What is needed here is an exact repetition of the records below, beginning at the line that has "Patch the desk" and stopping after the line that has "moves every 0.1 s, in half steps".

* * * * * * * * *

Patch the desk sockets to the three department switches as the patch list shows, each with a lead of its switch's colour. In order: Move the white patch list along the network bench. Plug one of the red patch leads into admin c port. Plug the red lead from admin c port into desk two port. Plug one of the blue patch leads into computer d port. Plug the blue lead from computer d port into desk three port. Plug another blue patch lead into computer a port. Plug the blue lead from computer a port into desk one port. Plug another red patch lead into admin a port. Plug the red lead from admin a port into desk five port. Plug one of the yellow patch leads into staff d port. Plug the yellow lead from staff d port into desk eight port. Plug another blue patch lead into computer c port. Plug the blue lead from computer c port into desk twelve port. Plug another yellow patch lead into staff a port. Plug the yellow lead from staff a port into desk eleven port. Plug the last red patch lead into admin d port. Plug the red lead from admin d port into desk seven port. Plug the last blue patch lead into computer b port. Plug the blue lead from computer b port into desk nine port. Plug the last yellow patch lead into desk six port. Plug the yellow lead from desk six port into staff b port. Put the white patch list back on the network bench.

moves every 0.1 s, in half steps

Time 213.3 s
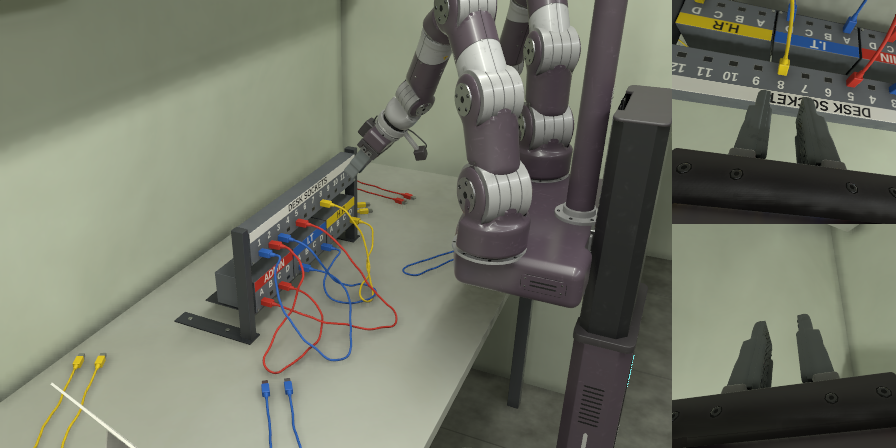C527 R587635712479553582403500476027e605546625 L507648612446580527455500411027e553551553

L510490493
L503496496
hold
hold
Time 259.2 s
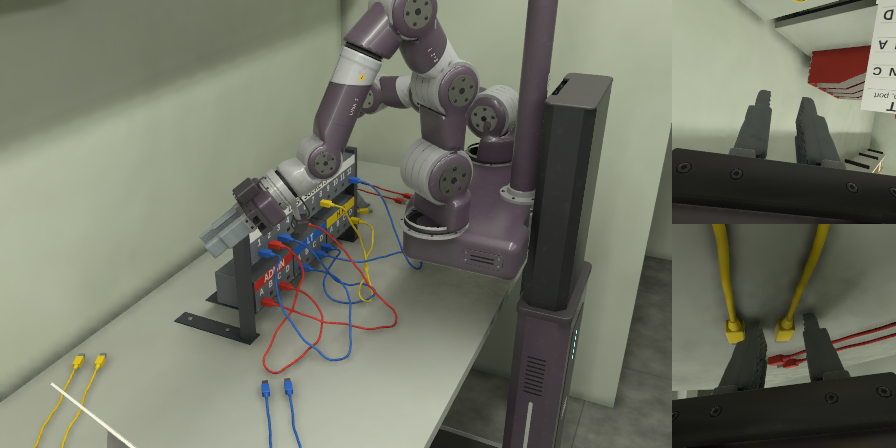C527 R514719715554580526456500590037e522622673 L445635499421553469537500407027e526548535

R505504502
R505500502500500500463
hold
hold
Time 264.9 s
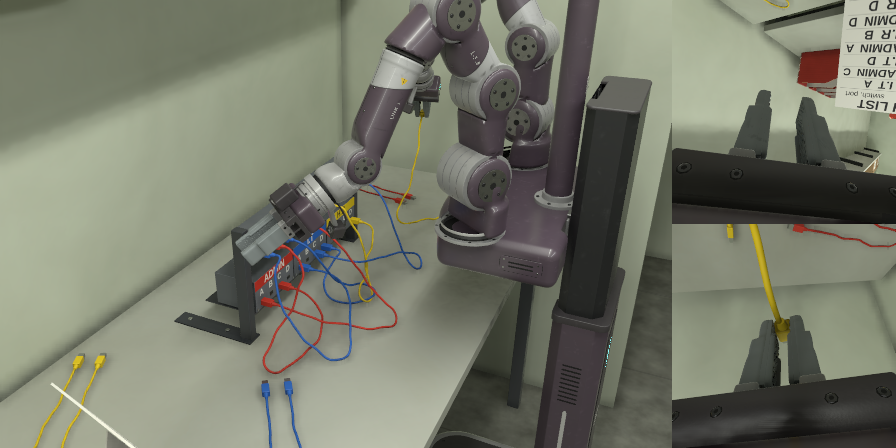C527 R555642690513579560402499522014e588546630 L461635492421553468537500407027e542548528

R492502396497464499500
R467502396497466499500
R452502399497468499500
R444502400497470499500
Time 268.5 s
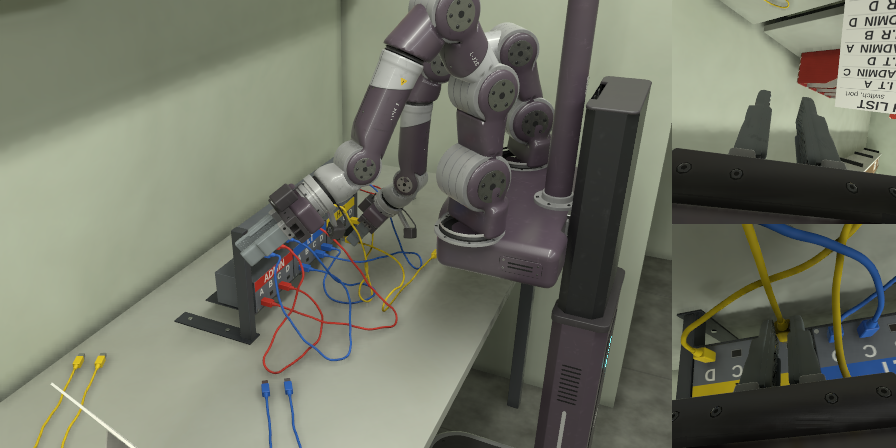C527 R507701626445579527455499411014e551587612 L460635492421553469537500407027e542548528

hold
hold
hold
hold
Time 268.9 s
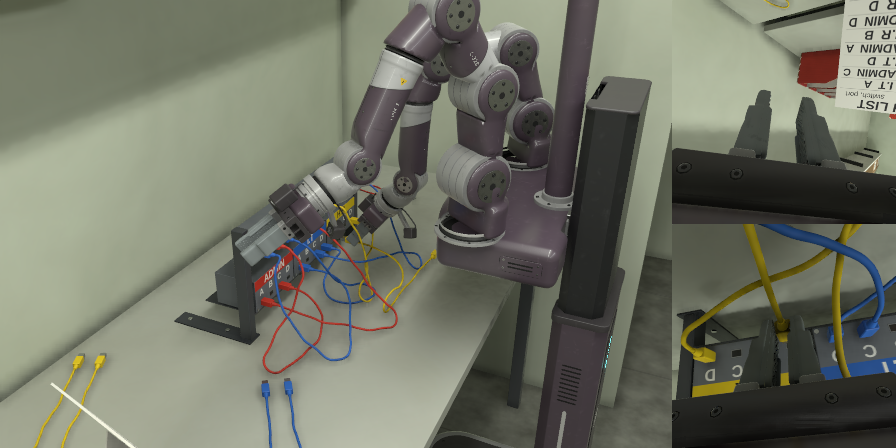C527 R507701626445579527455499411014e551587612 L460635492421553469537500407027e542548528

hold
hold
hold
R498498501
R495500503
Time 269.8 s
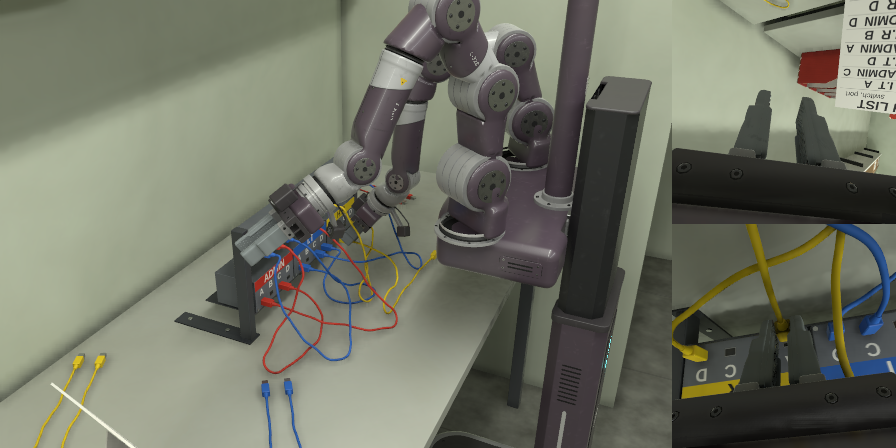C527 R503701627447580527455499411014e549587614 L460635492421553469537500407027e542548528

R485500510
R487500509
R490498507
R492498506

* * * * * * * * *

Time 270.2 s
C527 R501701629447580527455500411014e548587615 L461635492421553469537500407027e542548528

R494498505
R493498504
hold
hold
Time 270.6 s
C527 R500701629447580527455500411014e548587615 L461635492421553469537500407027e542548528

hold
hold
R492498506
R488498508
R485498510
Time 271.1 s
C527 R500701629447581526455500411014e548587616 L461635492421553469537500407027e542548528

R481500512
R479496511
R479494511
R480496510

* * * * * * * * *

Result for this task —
Patch the desk sockets to the three department switches as the patch list shows, each with a lead of its switch's colour. In order: Move the white patch list along the network bench. Plug one of the red patch leads into admin c port. Plug the red lead from admin c port into desk two port. Plug one of the blue patch leads into computer d port. Plug the blue lead from computer d port into desk three port. Plug another blue patch lead into computer a port. Plug the blue lead from computer a port into desk one port. Plug another red patch lead into admin a port. Plug the red lead from admin a port into desk five port. Plug one of the yellow patch leads into staff d port. Plug the yellow lead from staff d port into desk eight port. Plug another blue patch lead into computer c port. Plug the blue lead from computer c port into desk twelve port. Plug another yellow patch lead into staff a port. Plug the yellow lead from staff a port into desk eleven port. Plug the last red patch lead into admin d port. Plug the red lead from admin d port into desk seven port. Plug the last blue patch lead into computer b port. Plug the blue lead from computer b port into desk nine port. Plug the last yellow patch lead into desk six port. Plug the yellow lead from desk six port into staff b port. Put the white patch list back on the network bench.

moves every 0.1 s, in half steps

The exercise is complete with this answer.